Emerging image technologies took digital humanities to new heights in this year’s statewide CaVraCon [1], the biennial California Visual Resources Association Conference, which is affiliated with the Visual Resources Association. Librarians, archivists, and scholars gathered at UC Berkeley to discuss developments and issues in the field of image and media management.
Near Eastern Studies graduate student Kea Johnston presented a talk developed with Research IT's Quinn Dombrowski on “Photogrammetry & Supercomputing for Librarians, Archivists, and Visual Resources Curators” as part of a session on 3D, virtual reality, and emerging imaging technologies. Their talk focused on using photogrammetry to construct 3D models of Egyptian sarcophagi housed in the Phoebe A. Hearst Museum of Anthropology.

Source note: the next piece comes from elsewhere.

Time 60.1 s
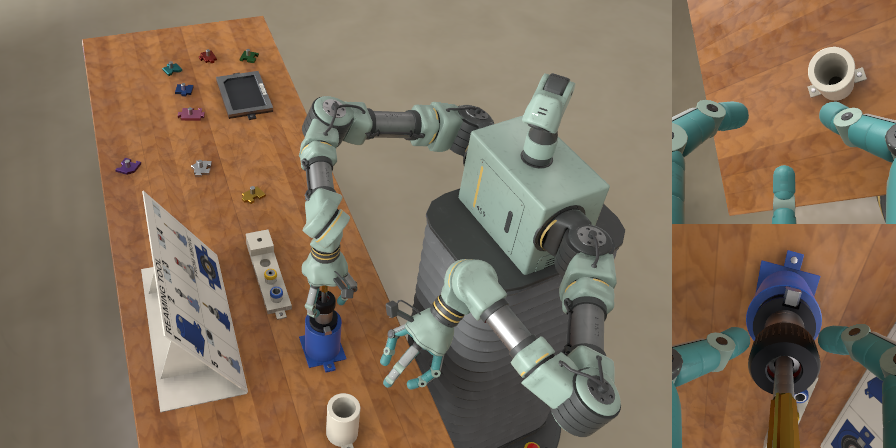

Kea’s work with Near Eastern Studies professor Rita Lucarelli offered a cheaper, more accessible alternative to using 3D scanners on fragile and oversized artifacts, but she stressed that her research workflow would not have been so smooth without the Savio cluster. If she didn’t have access to high performance computing (HPC) resources, Kea said, each run of the computationally-intensive program on her laptop would have “taken two weeks,” eliciting chuckles of agreement and familiarity from the CaVraCon participants.
Quinn highlighted Berkeley Research Computing’s efforts to bridge the gap between humanists and computing resources more widely used by researchers in the hard sciences. Maurice Manning’s Jupyter notebook for photogrammetry and its associated Singularity container, for example, takes the guesswork out of using Savio by setting up the necessary Python and job scheduler scripts in a way that humanists unfamiliar with tech can navigate. In tandem, the power of HPC and Jupyter notebooks’ intuitive interface significantly improve usability by making computing resources far more accessible to researchers in the digital humanities.

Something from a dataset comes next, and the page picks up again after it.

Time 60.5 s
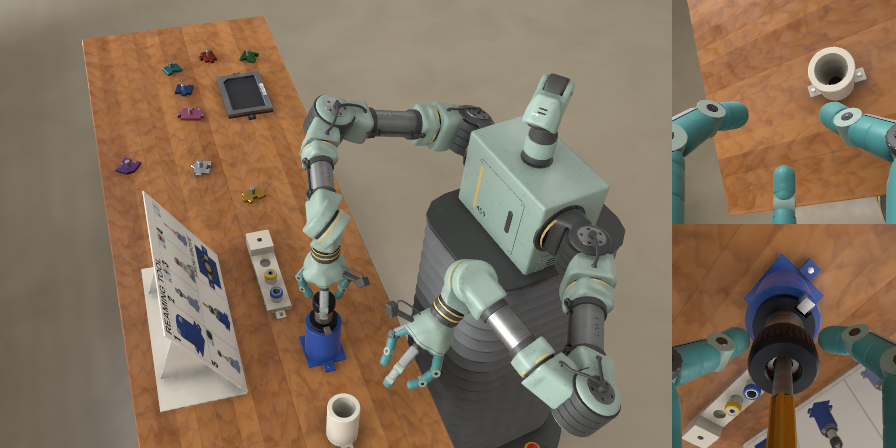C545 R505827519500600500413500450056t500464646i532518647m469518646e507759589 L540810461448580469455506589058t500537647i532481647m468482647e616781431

Like Quinn and Kea’s talk, two other talks in the CaVraCon session described alternate ways of using 3D models to extend research applications and acoustic augmentation. Elaine Sullivan from UC Santa Cruz demonstrated the historical insights that her 3D Saqqara project provides by modeling landscape and architecture over time, and the limitations of the traditional paper monograph. Maya Gervits and Augustus Wendell from the New Jersey Institute of Technology described their use of VR and real time acoustic simulation to make a 3D model of the Odessa Theater experiential rather than simply visual.

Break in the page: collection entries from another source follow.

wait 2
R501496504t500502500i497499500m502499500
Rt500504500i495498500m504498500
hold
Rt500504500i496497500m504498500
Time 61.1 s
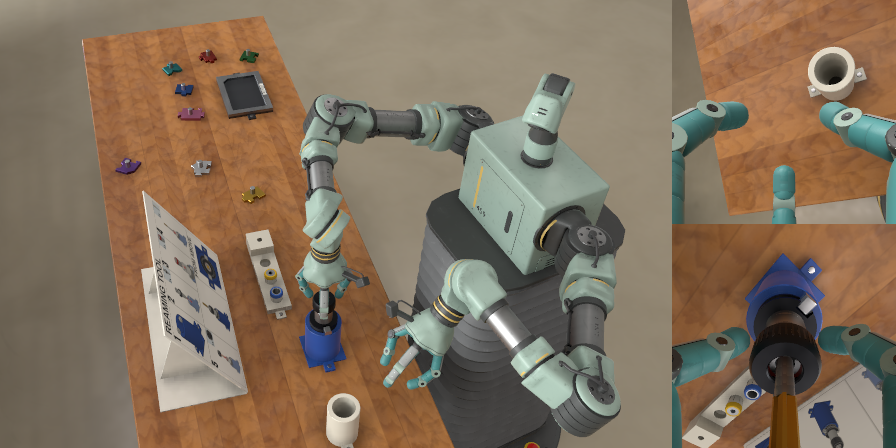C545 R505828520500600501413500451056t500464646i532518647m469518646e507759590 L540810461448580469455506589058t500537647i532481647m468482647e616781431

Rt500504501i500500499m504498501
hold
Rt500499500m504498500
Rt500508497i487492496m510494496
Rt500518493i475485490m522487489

Together, each talk described how image technology can push the limits of visual resources in research that is happening across the country and invited discussion on how to make these improvements accessible and sustainable to communities nationwide. If you’re interested to learn more about how Berkeley Research Computing can support multimedia research in the digital humanities, e-mail us at research-it@berkeley.edu.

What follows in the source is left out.